Protesters descend on Mexican Consulates to voice support for jailed indigenous leader Nestora Salgado

This article originally appeared on socialism.com.

“Free Nestora Salgado” solidarity rallies were held in Los Angeles; San Francisco; Seattle; New York City; Portland, Oregon; Mexico City; Santo Domingo, Dominican Republic; and Melbourne, Australia.

Supporters of naturalized U.S. citizen Nestora Salgado held protests at Mexican Consulates to mark International Human Rights Day on December 10, 2013. Over the last four years, Salgado, a grandmother, has made numerous trips from her residence in Renton, Washington, to deliver clothing and supplies to the desperately poor residents of her hometown of Olinalá, Guerrero. Seeing the need to organize against economic and social injustice, she instilled in the women of Olinalá confidence in their ability to lead such a struggle. As a result, she was elected coordinator of a local armed indigenous police force officially authorized by the Mexican Constitution and Guerrero state law 701. Crime rates plummeted and killings stopped with the inauguration of the community police.

But, as Angie Galindo of YoSoy132 Nueva York said at a rally on the sidewalk outside New York City’s Mexican Consulate, Nestora’s “only act of defiance was exposing the connection between the government officials of Olinalá and organized crime.” On August 21, local officials retaliated by arranging Salgado’s arrest on trumped up kidnapping charges and sending her hundreds of miles away to a federal prison in Tepic, Nayarit. Since her arrest, the federal government has maintained a military occupation of Olinalá to intimidate other residents and punish those who protest Salgado’s imprisonment.

Just before Thanksgiving, one of Salgado’s attorneys, Thomas Antkowiak, an Associate Law Professor at Seattle University and an expert in international human rights law, filed a petition to the United Nations Working Group on Arbitrary Detention on Ms. Salgado’s behalf. He is requesting that the Working Group declare that Ms. Salgado’s detention is unlawful and that she be freed.

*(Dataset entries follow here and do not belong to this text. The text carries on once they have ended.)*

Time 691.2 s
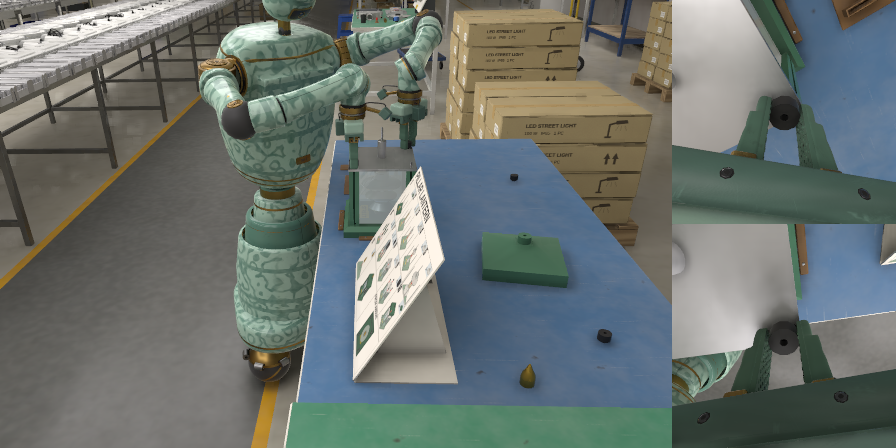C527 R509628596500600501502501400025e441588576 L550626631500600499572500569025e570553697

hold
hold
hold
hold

At the December 10 rallies, protestors presented consulate staff with letters to Enrique Peña Nieto, president of Mexico, demanding Ms. Salgado’s release and the release of other community police who are also the victims of a political witchhunt. They delivered a list of over 80 individual and organizational endorsers of the campaign to “Free Nestora.” Endorsers included: the Seattle Human Rights Commission; National Lawyers Guild; Núcleo por un Partido Revolucionario Internacionalista, Dominican Republic; Partido Obrero Socialista, Mexico; Indigenous Social Justice Association, Sydney and Melbourne, Australia; M.E.Ch.A de Portland State University, Oregon; and Central Puget Sound Carpenters Local 30.

Standing outside the Seattle consulate, Ms. Salgado’s husband, José Avila, shared the story of Salgado’s work in the Olinalá community and the harsh conditions of her captivity in Mexico. Her daughter, Grisel Rodriguez, described the use of military-style torture on Nestora, including keeping bright lights on in her cell 24 hours a day to cause disorientation and sleep deprivation.

Seattle Freedom Socialist Party organizer Su Docekal noted that among those calling for Salgado’s release are: Nancy Shippentower, Puyallup tribal elder; Cecile Hanson, chairwoman of the Duwamish tribe; and Moonanum James of the United American Indians of New England. Ms. Docekal compared indigenous people’s struggle against mining companies in Mexico to the struggle of Native Americans against proposed coal export terminals in the Pacific Northwest and First Nations Peoples’ fight to preserve their water and way of life in the face of hydraulic fracturing and tar sands oil extraction in Canada.

Chippewa feminist and Seattle Radical Women spokeswoman Ann Rogers called Ms. Salgado’s detention a “horrible injustice” and told the crowd, “Just because you are an indigenous woman doesn’t make you a second-class citizen.”

Hortensia Colorado, from the Coatlicue Theatre Company in New York, is an indigenous immigrant woman from Mexico. She spoke about the Mexican government’s orchestrated plan to drive the poor and indigenous people off their land in order to hand it over to large-scale international mining corporations to extract gold, silver and other natural resources. She called it a continuation of the destruction of indigenous people and their land base that has gone on, unabated, for over 500 years.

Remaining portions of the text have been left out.